Birthday Girl

(Jez Butterworth, UK/USA, 2002)


The premise of a mail order (or, these days, email order) bride from Russia recalls the dire Australian comedy Russian Doll (2001). The fact that the mild-mannered hero works in a bank and is tempted to perform an outrageous deed recalls a classic film noir, Scarlet Street (1945). The way in which the plot veers from domestic comedy to road movie, with a bit of colourful violence and villainy thrown in, recalls the Melanie Griffith vehicle, Something Wild (1986).

Birthday Girl is the kind of movie that has the viewer ticking off such borrowings and comparisons in his or her mind to stave off the boredom. A weak British confection by the Butterworth brothers (director Jez, writer Tom, producer Steve), its central novelty attraction is the spectacle of Nicole Kidman sporting a Russian accent and flipping a few porno mags for hints on how to win her man.

The man is John (Ben Chaplin), and the Butterworths labour mightily to render him as both a loveable, lonely guy and a selfish, ungenerous oaf. When Nadia (Kidman) sweeps into his life with no English words but some deft bedroom moves (this was one of at least three mainstream movies in its year prominently featuring oral sex), John believes that love may have finally come calling.

It only takes the unexpected arrival of two rambunctious Russian lads, Yuri (Mathieu Kassovitz) and Alexei (Vincent Cassel), to cast a dark cloud over John’s fantasy. Since these two French actors were the director-star team from that grim, urban drama La Haine (1995), the audience instantly expects a dose of action.

So the film duly changes course and genre, becoming an affair of hotel rooms, international airports and stolen money, with Nadia recast as an ambiguous femme fatale.

Despite its best attempts at pace, style and hipness, Birthday Girl is a terminally dreary movie, notable only for those moments when certain, badly handled details take on a surreal life of their own.

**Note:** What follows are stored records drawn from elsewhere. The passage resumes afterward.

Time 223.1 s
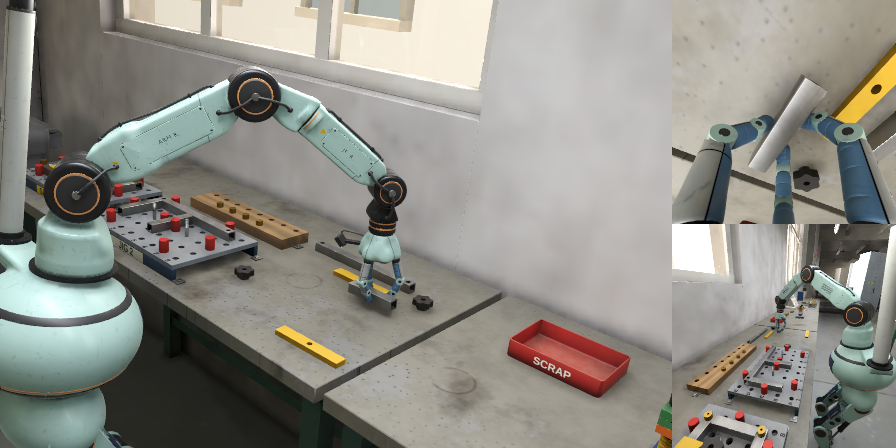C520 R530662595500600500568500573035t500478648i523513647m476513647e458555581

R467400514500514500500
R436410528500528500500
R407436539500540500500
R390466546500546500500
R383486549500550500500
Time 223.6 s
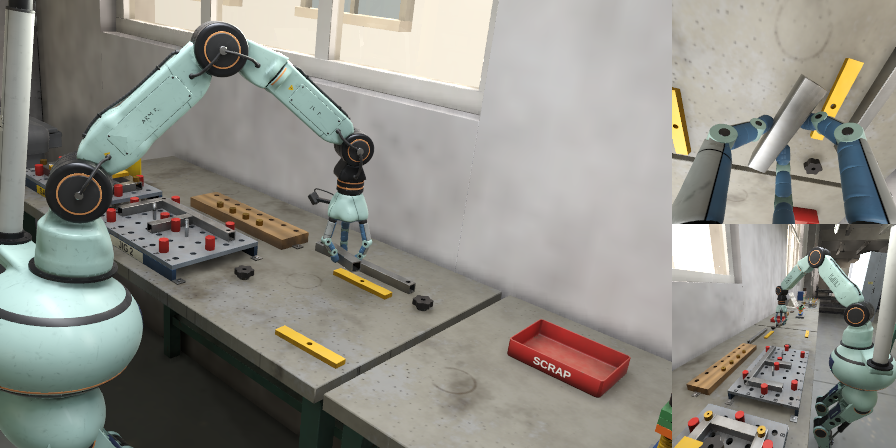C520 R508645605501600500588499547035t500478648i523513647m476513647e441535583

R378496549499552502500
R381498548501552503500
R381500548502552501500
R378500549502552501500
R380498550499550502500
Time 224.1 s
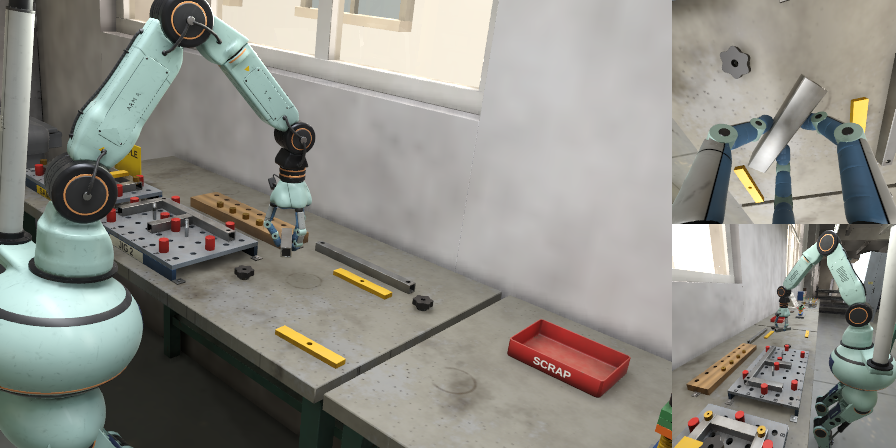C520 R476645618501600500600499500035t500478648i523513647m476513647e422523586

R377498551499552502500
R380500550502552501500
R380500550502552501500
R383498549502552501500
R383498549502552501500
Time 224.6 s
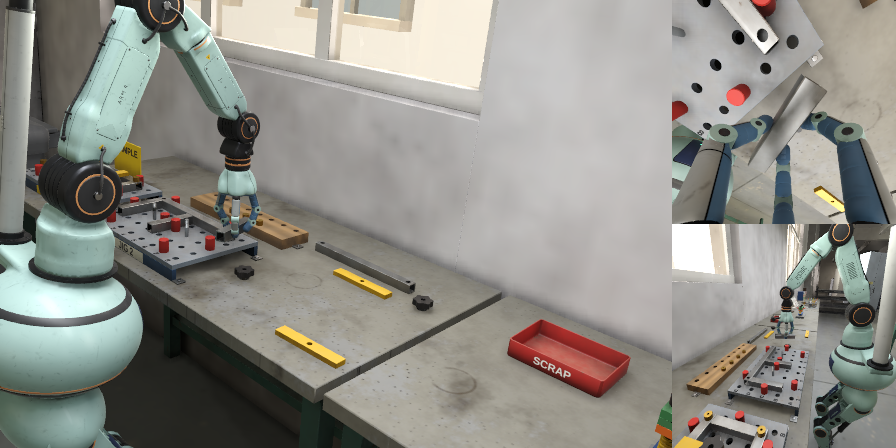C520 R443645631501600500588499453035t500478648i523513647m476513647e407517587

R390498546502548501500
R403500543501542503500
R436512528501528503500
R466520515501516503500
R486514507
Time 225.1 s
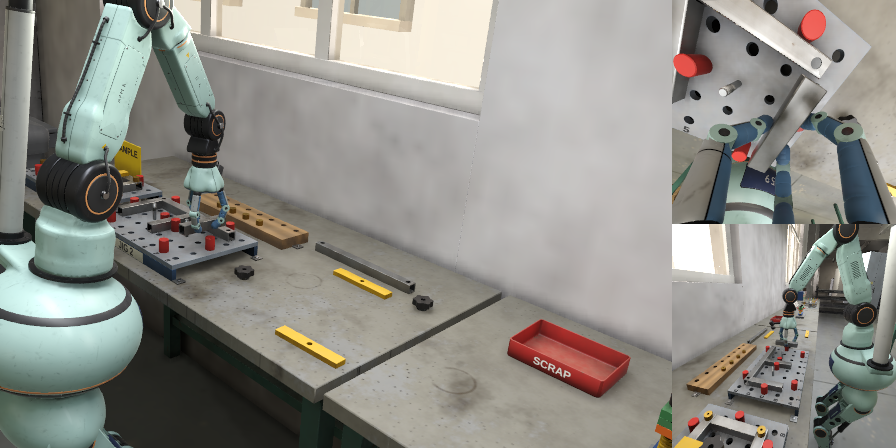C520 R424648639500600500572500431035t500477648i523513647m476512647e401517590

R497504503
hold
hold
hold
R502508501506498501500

Consider, for example, the undue weight placed on a particular sexual peccadillo of John’s – the fact that he fancies a mild spot of bondage. His act of tying Nadia’s wrists to the bedpost recurs as a near-nightmarish motif. We see her bruises at length, and a dark look comes over John’s face whenever caustic references are made to his presumed kinkiness. The filmmakers feign a moralistic prurience on this point, with risible results. At least in Something Wild, the lovers-on-the-run had the good sense to go with the flow.